About a month later, in Lebanon, which is in the midst of an ongoing energy crisis, at least 28 people died when a fuel tank exploded. According to Reuters, the Lebanese army “had seized a fuel storage tank hidden by black marketeers and was handing out gasoline to residents when the explosion occurred.”

On Wednesday, at the COP 26 confab in Glasgow, a draft agreement was being circulated that called for “just transitions to net-zero emissions.” But the rhetoric doesn’t match the reality. Amid the never-ending talk about net-zero and bans on hydrocarbons, it’s essential to remember those 400 dead, those mothers, fathers, brothers, and sisters in Sierra Leone, in Lebanon, Tanzania, Kenya, and elsewhere who were burned alive.

Those people didn’t die because of climate change. They died trying to get the fuel they need to live.
Forbes

2 thoughts on “COP’s Compassion Deficit: Global Elite’s Monstrous Contempt for World’s Poorest

  1. Mike Shellenberger documents this well in “Apocalypse Never.” He remarks that the average African woman spends half her waking hours collecting and cutting wood, just to cook her family’s meals.

    Preserving poverty isn’t limited to the third world.
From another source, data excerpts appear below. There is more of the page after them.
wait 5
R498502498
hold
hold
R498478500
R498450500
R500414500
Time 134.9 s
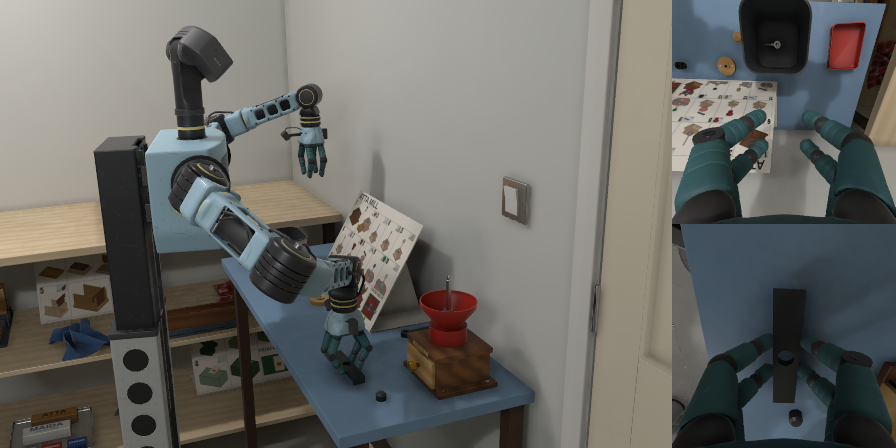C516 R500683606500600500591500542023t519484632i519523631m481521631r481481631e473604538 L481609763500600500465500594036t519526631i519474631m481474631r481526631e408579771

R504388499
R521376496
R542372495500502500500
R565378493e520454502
    Lyndon Johnson, Walter Reuther, and Sargent Shriver designed the Great Society. They started with stack-and-pack housing to concentrate drugs, crime, and poverty. Then they addicted poor families to welfare. Then they destroyed families with “No free stuff if there’s a man in the house.” This was not an accident. It was not an unforeseen consequence. It cannot be chalked up to incompetence, or simple stupidity. It was the same monstrous conspiracy to maintain poverty, for the benefit of the elites. They want their feudalism back.

    1. As repeatedly shown, members of the ‘poor lower class’ are not stupid but without them and its maintenance there would be no elite ‘upper ruling class’. The structure is historic for the purpose of money transfer. RE, like the divine rights of kings, is a fallacious construct, designed to keep ‘them’ in their place; subservient.

      What is interesting about RE is that gas, natural or coke generated, is being replaced by more expensive electric stoves – in the middle of cooking dinner your smart meter turns the power off – what a wonderful idea! Starve and freezing of the lower class.

      Reference to the ‘first world’ has been irrelevent for years; those below being supported by the elites are superfluous to requirements, as they always have been.

      I see no ships; I see no equality!